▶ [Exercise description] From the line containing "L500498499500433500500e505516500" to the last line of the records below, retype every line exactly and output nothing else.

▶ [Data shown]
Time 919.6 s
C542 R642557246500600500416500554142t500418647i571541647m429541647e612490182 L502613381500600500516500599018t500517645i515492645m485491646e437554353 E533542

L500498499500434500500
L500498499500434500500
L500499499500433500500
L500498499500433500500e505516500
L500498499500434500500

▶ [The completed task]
L500498499500433500500e505516500
L500498499500434500500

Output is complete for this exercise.